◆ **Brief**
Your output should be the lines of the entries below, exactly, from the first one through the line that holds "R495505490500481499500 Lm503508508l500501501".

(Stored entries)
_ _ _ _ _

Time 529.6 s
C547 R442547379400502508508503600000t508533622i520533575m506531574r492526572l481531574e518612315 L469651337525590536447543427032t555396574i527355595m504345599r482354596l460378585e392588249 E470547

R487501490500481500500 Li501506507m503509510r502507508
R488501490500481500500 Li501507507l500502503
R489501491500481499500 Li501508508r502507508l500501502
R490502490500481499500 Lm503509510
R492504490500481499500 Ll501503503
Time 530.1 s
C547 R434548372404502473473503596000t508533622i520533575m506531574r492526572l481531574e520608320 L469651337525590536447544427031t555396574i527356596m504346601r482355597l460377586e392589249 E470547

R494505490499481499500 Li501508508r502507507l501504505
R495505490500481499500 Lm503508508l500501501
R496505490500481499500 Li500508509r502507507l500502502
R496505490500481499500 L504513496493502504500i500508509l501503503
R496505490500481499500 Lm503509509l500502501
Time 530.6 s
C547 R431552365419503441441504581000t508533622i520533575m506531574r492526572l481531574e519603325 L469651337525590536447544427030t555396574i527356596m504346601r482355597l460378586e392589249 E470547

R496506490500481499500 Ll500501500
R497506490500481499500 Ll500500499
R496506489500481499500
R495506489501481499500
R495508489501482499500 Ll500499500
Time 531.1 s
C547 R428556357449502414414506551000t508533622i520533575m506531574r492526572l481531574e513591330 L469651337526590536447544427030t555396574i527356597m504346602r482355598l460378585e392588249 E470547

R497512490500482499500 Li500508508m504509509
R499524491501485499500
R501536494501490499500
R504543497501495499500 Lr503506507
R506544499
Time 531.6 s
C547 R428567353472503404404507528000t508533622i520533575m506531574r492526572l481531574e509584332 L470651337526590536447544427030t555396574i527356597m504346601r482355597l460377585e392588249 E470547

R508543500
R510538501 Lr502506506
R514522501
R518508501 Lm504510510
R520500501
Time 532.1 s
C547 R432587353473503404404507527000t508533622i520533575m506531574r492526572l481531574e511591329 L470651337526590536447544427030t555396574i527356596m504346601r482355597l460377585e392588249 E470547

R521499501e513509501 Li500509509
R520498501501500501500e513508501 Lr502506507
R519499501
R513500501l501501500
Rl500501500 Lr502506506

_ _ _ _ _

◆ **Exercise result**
Time 529.6 s
C547 R442547379400502508508503600000t508533622i520533575m506531574r492526572l481531574e518612315 L469651337525590536447543427032t555396574i527355595m504345599r482354596l460378585e392588249 E470547

R487501490500481500500 Li501506507m503509510r502507508
R488501490500481500500 Li501507507l500502503
R489501491500481499500 Li501508508r502507508l500501502
R490502490500481499500 Lm503509510
R492504490500481499500 Ll501503503
Time 530.1 s
C547 R434548372404502473473503596000t508533622i520533575m506531574r492526572l481531574e520608320 L469651337525590536447544427031t555396574i527356596m504346601r482355597l460377586e392589249 E470547

R494505490499481499500 Li501508508r502507507l501504505
R495505490500481499500 Lm503508508l500501501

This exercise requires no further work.